Ainsi, nous cherchons à comprendre et à définir la nature transitionnelle de la territorialité de façon à faciliter une lecture territoriale spatio-temporelle qui permette de déceler ou

d’anticiper les territorialités subséquentes (Tx, T1+x). L’intérêt pour les communautés

réceptrices tient au fait que la mobilisation des connaissances liée à la production d’espace et au processus de territorialisation pourra générer des outils stratégiques utiles à la

consolidation de leur ancrage territorial. Il est bon de noter que l’ancrage territorial des communautés se concrétise à travers la prévalence d’instances idéelles/culturelles fortes. Cela n’est pas anecdotique, car du côté de l’industrie du tourisme de croisière, l’ancrage territorial repose surtout sur des instances politiques, et davantage encore sur des instances

économiques : « l'économie influence ainsi, au plus haut degré, les pratiques, les

appropriations identitaires et affectives de l'espace, en un mot sa territorialisation (Di Méo et Buléon, 2005 : 90) ». Il convient donc pour les communautés réceptrices de l’ITC de combiner des stratégies de préservation identitaire et culturelle, qui sont des éléments fondateurs du territoire fonctionnel, à des stratégies économiques et politiques. L’ensemble de ces stratégies opère simultanément dans les actions de résistance, d’adaptation et de coopération qui apparaissent lors des rencontres entre espaces distincts.

Donc, à ce stade de la réflexion, il faut insister sur le fait que les espaces territorialisés, lesquels induisent les ancrages territoriaux, font appel à l’ensemble des instances étant chacune différemment valorisées. Dans cette optique, nous n’adhérons pas à l’idée qu’il puisse exister des territoires fonctionnels ou formels au sens pur, et qui entreraient en opposition : les territoires reposent plutôt sur une combinaison d’instances plurielles,

définissant de ce fait le territoire voulu en réponse aux objectifs de ses tenants. Ainsi, ce qui se trouve au cœur de la problématique d’appropriation territoriale, c’est la mise en relation d’espaces territorialisés qui comportent des équilibres d’instances différents avec le contexte préexistant de relations inégales de pouvoir.
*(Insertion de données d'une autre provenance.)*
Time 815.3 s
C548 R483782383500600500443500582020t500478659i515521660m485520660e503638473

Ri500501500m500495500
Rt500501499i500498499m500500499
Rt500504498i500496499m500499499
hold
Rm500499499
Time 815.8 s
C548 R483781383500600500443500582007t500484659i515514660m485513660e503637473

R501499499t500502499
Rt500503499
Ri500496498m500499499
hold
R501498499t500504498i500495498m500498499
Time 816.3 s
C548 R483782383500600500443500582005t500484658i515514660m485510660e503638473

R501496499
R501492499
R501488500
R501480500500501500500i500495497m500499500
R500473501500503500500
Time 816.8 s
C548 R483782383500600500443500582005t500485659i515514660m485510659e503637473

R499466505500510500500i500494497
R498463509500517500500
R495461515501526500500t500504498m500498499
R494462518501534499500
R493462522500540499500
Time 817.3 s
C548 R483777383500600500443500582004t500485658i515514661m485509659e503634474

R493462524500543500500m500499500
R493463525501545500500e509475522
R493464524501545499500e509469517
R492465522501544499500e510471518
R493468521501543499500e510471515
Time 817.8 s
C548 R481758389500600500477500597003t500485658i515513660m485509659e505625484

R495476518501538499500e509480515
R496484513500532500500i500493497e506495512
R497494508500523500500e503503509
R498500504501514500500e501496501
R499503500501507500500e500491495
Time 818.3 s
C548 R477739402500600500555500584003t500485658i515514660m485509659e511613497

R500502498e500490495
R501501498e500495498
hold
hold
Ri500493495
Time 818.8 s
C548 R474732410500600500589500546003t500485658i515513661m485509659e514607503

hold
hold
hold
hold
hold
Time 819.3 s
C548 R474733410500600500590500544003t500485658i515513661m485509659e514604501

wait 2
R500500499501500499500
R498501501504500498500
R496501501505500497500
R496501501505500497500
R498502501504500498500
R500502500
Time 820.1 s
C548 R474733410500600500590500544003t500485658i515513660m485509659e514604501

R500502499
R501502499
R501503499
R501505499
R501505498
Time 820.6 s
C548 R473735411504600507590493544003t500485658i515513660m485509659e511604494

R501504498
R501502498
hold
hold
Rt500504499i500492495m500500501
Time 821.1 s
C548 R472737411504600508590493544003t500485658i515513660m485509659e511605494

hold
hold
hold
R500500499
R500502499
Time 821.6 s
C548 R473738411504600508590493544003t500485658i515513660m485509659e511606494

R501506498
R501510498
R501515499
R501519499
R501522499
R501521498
Il en résulte une dynamique relationnelle où chaque partie est appelée à faire usage de stratégies afin de protéger un équilibre optimal de ses instances. Tel que nous l’avons

mentionné plus tôt, cette dynamique relationnelle n’est jamais déterminée et fixée, elle est en redéfinition constante avec l’espace global dans laquelle elle s’insère. En ce sens, elle use d’emblée de stratégies au quotidien : c’est l’espace de vie, celui de la quotidienneté. Par contre, l’apparition d’un nouvel espace territorialisé que les tenants cherchent à imposer et à déployer selon leurs intérêts oblige les communautés réceptrices à redéfinir leurs stratégies du quotidien. Ce sont ces stratégies, et leur capacité à (re)territorialiser, qui sont au cœur des relations de pouvoir « territoire hôte / ITC » ; leurs mises en œuvre déterminent quel type de territorialité en résultera.

Comme nous venons de le voir, la rencontre entre différents processus de territorialisation se manifeste entre des espaces sociaux médiatisés par les différents acteurs qui les composent. Nous avons aussi souligné l’importance de situer les relations spatiales dans les lieux où s’exerce le pouvoir, et ces lieux sont multiples (Foucault, 1980). Le fait de connaître où et comment s’exerce le pouvoir est à la base de la compréhension des stratégies d’appropriation territoriale, ce qui constitue l’enjeu principal dans la progression du déploiement de l’activité du tourisme de croisière. Le défi consiste dans ce que l’on peut nommer le repérage et la localisation du pouvoir à travers des lieux d’articulation territoriale sociospatialement non fixés, ce qui nous ramène à la notion d’enchevêtrement du pouvoir (Massey, 2010). Dans ce contexte, la notion d’interface géographique devient elle aussi un concept particulièrement utile à la compréhension des dynamiques relationnelles entre territorialités. Elle fait appel à des outils qui tiennent compte des défis générés par les différentes échelles dans lesquelles se déroulent ces rencontres ainsi que de leur nature dynamique.